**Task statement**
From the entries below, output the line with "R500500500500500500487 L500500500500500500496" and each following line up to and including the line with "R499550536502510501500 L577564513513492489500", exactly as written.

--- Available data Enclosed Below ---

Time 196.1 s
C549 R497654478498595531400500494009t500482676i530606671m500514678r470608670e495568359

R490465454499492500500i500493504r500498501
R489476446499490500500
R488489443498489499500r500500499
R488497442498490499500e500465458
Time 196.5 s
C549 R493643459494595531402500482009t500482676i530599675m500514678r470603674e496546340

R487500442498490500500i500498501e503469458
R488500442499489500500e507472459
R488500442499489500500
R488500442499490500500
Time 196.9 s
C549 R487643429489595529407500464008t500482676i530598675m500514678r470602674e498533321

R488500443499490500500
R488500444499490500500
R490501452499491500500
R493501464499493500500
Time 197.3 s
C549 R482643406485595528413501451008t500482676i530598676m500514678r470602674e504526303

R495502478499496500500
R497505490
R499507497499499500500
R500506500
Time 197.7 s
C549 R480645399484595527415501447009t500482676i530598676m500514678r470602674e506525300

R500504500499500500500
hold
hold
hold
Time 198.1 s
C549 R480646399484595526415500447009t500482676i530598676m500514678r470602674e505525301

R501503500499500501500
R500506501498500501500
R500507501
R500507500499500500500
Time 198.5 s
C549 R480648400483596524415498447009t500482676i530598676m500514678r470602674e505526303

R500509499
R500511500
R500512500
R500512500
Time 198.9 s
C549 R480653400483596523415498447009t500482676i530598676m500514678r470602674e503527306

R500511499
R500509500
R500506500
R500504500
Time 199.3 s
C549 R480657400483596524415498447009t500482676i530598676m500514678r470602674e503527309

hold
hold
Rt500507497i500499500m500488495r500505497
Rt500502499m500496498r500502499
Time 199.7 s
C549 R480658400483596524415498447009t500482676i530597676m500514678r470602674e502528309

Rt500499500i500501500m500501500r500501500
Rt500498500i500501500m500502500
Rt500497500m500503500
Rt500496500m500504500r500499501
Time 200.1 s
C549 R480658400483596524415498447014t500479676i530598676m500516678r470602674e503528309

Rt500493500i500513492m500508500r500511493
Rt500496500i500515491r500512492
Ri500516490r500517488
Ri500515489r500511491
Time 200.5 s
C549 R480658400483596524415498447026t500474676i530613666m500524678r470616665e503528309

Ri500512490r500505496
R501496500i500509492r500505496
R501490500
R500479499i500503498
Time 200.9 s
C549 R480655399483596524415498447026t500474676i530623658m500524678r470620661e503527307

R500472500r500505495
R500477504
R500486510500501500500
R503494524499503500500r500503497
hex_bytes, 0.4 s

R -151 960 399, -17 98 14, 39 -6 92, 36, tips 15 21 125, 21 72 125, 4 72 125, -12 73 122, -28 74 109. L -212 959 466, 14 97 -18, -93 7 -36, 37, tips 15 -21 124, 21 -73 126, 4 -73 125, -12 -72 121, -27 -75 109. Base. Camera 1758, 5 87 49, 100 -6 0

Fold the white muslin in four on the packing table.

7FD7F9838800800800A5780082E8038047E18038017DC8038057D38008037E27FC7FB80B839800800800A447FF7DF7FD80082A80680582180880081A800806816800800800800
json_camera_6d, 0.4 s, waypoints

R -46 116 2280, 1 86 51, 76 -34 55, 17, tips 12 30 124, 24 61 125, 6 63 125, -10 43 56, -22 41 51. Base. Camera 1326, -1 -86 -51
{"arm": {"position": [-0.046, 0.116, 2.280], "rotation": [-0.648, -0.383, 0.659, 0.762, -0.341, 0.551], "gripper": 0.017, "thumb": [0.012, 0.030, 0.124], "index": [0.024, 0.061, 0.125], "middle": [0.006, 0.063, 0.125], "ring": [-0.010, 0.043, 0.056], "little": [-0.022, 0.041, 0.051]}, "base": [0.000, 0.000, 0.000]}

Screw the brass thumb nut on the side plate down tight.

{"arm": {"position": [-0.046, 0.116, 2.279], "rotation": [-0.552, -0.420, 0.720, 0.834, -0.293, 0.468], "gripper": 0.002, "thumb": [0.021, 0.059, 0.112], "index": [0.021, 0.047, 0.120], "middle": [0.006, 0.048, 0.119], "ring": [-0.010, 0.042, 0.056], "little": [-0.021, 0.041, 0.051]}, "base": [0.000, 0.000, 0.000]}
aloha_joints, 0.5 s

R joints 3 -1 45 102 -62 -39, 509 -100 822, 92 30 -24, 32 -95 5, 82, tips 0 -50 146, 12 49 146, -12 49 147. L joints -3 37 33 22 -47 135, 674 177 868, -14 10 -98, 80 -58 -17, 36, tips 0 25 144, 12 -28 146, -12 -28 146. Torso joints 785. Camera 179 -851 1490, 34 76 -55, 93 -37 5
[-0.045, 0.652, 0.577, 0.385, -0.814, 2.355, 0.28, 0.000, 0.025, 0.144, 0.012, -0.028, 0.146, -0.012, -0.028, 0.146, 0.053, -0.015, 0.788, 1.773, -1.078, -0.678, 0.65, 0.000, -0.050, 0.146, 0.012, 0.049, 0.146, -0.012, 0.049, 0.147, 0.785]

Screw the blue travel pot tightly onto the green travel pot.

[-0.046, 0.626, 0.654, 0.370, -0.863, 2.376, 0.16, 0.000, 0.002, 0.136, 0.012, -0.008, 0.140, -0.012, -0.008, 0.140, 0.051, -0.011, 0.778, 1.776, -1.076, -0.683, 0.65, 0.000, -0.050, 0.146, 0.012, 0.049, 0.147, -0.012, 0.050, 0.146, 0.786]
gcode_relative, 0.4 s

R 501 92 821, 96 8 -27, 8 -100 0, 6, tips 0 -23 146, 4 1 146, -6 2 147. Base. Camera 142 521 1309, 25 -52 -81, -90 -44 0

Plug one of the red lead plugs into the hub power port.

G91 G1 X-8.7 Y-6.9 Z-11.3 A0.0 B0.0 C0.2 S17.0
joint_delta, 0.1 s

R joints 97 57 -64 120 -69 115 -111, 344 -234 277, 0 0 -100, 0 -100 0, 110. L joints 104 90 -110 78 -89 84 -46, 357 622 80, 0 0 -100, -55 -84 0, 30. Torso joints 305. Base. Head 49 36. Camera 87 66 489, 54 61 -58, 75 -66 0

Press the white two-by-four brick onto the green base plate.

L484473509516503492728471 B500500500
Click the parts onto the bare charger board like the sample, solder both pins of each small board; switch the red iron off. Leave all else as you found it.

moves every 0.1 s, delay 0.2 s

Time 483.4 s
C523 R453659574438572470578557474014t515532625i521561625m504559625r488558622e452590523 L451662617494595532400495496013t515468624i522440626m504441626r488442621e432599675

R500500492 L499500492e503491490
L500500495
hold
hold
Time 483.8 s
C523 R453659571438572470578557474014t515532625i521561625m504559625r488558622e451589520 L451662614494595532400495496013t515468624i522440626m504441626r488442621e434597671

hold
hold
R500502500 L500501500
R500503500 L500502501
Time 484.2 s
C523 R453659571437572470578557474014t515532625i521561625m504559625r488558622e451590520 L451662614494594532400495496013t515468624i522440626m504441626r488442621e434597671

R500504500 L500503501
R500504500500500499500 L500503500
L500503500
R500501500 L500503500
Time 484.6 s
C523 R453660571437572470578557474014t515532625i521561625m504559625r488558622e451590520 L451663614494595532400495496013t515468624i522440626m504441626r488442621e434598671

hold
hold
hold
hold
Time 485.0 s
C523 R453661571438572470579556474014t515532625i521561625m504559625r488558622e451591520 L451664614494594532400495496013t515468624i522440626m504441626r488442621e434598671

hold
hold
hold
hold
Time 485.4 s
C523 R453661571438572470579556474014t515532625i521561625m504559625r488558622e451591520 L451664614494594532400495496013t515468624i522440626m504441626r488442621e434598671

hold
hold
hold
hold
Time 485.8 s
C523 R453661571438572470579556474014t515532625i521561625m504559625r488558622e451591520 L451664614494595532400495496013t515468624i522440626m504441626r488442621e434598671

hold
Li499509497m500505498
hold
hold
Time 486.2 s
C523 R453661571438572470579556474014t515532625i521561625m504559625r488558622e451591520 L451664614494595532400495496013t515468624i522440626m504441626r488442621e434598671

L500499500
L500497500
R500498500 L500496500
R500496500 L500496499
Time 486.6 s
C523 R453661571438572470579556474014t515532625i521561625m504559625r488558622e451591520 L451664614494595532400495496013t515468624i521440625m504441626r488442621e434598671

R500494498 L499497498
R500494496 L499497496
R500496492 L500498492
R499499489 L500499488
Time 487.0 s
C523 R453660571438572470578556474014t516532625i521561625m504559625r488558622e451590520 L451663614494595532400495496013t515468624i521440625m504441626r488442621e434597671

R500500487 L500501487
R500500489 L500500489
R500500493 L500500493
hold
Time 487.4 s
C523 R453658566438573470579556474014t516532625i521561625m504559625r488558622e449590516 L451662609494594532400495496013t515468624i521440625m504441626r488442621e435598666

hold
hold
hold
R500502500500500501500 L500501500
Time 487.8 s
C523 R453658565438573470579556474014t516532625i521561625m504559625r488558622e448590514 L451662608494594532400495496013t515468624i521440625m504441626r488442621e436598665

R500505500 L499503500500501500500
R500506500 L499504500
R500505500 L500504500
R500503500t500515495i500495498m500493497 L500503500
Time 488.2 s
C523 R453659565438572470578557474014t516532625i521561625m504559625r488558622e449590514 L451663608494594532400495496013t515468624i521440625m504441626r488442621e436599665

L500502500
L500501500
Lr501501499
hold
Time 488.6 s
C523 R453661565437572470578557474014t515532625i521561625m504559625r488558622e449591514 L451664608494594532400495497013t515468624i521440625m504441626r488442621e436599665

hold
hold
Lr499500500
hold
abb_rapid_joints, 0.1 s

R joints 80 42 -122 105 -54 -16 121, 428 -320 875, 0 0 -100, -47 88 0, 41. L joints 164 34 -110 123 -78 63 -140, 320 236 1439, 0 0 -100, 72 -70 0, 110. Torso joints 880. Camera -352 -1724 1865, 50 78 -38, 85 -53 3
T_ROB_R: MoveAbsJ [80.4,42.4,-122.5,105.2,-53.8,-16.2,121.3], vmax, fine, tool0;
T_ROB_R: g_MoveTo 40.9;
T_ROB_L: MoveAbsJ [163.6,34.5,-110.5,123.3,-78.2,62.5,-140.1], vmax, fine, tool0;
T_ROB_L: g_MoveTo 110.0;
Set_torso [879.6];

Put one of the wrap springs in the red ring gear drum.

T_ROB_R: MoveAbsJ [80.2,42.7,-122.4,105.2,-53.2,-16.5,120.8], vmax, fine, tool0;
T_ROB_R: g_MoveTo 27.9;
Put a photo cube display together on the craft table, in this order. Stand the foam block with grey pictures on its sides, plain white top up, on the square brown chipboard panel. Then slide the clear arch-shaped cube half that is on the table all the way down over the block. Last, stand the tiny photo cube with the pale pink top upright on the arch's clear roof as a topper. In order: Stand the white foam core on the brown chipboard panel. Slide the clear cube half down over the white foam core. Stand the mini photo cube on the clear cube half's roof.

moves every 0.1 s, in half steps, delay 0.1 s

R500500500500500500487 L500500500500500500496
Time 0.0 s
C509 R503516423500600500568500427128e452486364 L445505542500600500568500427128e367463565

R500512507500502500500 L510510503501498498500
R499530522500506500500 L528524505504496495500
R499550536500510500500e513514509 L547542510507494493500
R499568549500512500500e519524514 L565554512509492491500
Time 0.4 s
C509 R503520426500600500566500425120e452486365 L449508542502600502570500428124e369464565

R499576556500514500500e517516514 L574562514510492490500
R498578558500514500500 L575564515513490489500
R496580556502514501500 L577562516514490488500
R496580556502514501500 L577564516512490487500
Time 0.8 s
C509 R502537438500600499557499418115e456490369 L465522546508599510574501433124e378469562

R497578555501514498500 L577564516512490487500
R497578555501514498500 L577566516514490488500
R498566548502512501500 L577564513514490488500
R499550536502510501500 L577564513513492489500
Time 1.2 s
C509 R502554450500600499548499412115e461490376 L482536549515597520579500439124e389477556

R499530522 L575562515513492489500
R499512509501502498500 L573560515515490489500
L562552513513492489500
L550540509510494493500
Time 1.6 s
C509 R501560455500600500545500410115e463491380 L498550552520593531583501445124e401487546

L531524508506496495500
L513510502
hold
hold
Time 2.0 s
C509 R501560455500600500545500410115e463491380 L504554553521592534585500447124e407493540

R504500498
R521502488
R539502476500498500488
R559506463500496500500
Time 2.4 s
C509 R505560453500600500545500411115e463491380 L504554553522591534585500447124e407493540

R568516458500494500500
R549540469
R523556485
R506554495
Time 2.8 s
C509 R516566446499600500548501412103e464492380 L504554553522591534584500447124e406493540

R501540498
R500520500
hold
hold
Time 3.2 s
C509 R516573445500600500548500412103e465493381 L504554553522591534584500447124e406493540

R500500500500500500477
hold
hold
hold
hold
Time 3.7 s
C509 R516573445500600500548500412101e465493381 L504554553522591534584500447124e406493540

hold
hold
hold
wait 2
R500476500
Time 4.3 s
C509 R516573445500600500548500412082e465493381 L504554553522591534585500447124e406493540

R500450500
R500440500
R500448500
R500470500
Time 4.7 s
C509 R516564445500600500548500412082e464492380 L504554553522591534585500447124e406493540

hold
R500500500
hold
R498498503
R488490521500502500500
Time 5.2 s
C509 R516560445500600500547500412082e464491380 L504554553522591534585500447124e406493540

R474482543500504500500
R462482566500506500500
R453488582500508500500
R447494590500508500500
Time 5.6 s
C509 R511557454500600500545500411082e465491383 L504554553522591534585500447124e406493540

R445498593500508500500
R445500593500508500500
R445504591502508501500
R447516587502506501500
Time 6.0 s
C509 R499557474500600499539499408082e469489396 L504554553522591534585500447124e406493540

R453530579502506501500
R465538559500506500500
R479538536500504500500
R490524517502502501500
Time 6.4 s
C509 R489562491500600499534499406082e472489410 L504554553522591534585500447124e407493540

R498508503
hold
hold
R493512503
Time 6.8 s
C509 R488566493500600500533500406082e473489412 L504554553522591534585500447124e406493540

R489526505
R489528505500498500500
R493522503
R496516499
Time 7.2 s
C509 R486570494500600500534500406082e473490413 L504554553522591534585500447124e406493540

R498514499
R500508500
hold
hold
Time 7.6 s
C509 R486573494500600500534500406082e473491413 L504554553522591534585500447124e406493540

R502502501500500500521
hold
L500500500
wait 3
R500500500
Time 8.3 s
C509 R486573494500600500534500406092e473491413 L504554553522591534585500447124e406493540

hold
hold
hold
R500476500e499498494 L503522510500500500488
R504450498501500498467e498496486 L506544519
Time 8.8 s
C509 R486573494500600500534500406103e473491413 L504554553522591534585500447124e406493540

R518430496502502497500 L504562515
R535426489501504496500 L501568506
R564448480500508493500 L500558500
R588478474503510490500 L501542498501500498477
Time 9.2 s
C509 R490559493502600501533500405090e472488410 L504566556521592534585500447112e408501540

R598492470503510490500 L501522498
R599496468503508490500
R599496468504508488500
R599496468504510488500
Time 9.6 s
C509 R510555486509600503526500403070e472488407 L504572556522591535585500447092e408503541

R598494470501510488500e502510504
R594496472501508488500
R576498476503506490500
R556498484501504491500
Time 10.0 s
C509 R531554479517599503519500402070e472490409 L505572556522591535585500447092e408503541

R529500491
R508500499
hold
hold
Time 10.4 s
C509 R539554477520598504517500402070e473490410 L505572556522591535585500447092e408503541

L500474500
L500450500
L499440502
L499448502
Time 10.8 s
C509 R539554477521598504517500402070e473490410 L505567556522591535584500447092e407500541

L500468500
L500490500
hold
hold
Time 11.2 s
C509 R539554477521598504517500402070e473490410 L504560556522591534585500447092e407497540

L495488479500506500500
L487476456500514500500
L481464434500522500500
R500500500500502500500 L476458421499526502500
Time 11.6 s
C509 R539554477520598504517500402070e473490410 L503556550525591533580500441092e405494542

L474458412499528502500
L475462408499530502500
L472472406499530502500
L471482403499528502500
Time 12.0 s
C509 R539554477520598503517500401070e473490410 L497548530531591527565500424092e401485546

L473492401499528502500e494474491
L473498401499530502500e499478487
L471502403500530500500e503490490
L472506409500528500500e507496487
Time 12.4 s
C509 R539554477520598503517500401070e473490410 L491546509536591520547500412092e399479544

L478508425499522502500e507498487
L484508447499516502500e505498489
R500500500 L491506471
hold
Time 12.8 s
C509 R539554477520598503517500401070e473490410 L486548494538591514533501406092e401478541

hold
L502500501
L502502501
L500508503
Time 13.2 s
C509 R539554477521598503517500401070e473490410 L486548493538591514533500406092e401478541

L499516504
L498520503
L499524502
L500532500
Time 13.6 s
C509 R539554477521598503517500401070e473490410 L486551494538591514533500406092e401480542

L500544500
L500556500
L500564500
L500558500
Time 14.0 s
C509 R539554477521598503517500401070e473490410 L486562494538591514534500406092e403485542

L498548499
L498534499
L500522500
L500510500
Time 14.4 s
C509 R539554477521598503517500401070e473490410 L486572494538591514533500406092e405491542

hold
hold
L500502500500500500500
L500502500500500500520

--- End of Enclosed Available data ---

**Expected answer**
R500500500500500500487 L500500500500500500496
Time 0.0 s
C509 R503516423500600500568500427128e452486364 L445505542500600500568500427128e367463565

R500512507500502500500 L510510503501498498500
R499530522500506500500 L528524505504496495500
R499550536500510500500e513514509 L547542510507494493500
R499568549500512500500e519524514 L565554512509492491500
Time 0.4 s
C509 R503520426500600500566500425120e452486365 L449508542502600502570500428124e369464565

R499576556500514500500e517516514 L574562514510492490500
R498578558500514500500 L575564515513490489500
R496580556502514501500 L577562516514490488500
R496580556502514501500 L577564516512490487500
Time 0.8 s
C509 R502537438500600499557499418115e456490369 L465522546508599510574501433124e378469562

R497578555501514498500 L577564516512490487500
R497578555501514498500 L577566516514490488500
R498566548502512501500 L577564513514490488500
R499550536502510501500 L577564513513492489500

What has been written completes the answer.